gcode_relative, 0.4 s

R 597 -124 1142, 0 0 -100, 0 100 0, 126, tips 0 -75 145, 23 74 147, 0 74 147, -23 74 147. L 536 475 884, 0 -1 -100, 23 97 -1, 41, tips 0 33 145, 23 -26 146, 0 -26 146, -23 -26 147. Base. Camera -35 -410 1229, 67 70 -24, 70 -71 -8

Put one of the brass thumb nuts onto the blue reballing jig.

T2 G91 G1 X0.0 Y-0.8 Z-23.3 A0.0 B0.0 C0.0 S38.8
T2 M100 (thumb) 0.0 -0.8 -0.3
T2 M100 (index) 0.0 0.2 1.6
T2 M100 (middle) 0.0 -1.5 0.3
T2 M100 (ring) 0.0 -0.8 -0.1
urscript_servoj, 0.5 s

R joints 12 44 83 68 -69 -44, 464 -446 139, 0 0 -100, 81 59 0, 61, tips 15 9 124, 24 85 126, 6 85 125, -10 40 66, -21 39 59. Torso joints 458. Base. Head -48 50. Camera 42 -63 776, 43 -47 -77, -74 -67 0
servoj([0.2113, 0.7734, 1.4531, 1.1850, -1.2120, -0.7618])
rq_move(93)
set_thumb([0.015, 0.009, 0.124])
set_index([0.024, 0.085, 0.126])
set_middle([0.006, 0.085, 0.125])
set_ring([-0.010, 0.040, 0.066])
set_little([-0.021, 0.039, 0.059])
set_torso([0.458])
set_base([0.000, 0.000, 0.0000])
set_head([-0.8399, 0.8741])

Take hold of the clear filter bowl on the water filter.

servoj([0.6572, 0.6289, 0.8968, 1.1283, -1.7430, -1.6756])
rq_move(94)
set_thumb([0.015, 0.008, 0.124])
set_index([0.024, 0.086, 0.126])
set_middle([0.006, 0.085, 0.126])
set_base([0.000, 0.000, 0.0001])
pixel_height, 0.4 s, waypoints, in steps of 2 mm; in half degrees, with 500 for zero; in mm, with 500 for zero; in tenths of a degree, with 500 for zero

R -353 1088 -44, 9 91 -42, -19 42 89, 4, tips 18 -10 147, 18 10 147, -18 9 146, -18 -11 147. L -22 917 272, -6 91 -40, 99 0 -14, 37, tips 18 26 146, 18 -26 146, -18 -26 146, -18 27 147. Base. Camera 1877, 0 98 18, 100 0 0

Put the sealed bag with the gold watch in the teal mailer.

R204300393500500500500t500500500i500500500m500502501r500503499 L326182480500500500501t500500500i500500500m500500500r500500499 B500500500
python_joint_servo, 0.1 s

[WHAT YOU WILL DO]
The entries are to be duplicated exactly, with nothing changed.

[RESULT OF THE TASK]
gcode_relative, 0.4 s

R 597 -124 1142, 0 0 -100, 0 100 0, 126, tips 0 -75 145, 23 74 147, 0 74 147, -23 74 147. L 536 475 884, 0 -1 -100, 23 97 -1, 41, tips 0 33 145, 23 -26 146, 0 -26 146, -23 -26 147. Base. Camera -35 -410 1229, 67 70 -24, 70 -71 -8

Put one of the brass thumb nuts onto the blue reballing jig.

T2 G91 G1 X0.0 Y-0.8 Z-23.3 A0.0 B0.0 C0.0 S38.8
T2 M100 (thumb) 0.0 -0.8 -0.3
T2 M100 (index) 0.0 0.2 1.6
T2 M100 (middle) 0.0 -1.5 0.3
T2 M100 (ring) 0.0 -0.8 -0.1
urscript_servoj, 0.5 s

R joints 12 44 83 68 -69 -44, 464 -446 139, 0 0 -100, 81 59 0, 61, tips 15 9 124, 24 85 126, 6 85 125, -10 40 66, -21 39 59. Torso joints 458. Base. Head -48 50. Camera 42 -63 776, 43 -47 -77, -74 -67 0
servoj([0.2113, 0.7734, 1.4531, 1.1850, -1.2120, -0.7618])
rq_move(93)
set_thumb([0.015, 0.009, 0.124])
set_index([0.024, 0.085, 0.126])
set_middle([0.006, 0.085, 0.125])
set_ring([-0.010, 0.040, 0.066])
set_little([-0.021, 0.039, 0.059])
set_torso([0.458])
set_base([0.000, 0.000, 0.0000])
set_head([-0.8399, 0.8741])

Take hold of the clear filter bowl on the water filter.

servoj([0.6572, 0.6289, 0.8968, 1.1283, -1.7430, -1.6756])
rq_move(94)
set_thumb([0.015, 0.008, 0.124])
set_index([0.024, 0.086, 0.126])
set_middle([0.006, 0.085, 0.126])
set_base([0.000, 0.000, 0.0001])
pixel_height, 0.4 s, waypoints, in steps of 2 mm; in half degrees, with 500 for zero; in mm, with 500 for zero; in tenths of a degree, with 500 for zero

R -353 1088 -44, 9 91 -42, -19 42 89, 4, tips 18 -10 147, 18 10 147, -18 9 146, -18 -11 147. L -22 917 272, -6 91 -40, 99 0 -14, 37, tips 18 26 146, 18 -26 146, -18 -26 146, -18 27 147. Base. Camera 1877, 0 98 18, 100 0 0

Put the sealed bag with the gold watch in the teal mailer.

R204300393500500500500t500500500i500500500m500502501r500503499 L326182480500500500501t500500500i500500500m500500500r500500499 B500500500
python_joint_servo, 0.1 s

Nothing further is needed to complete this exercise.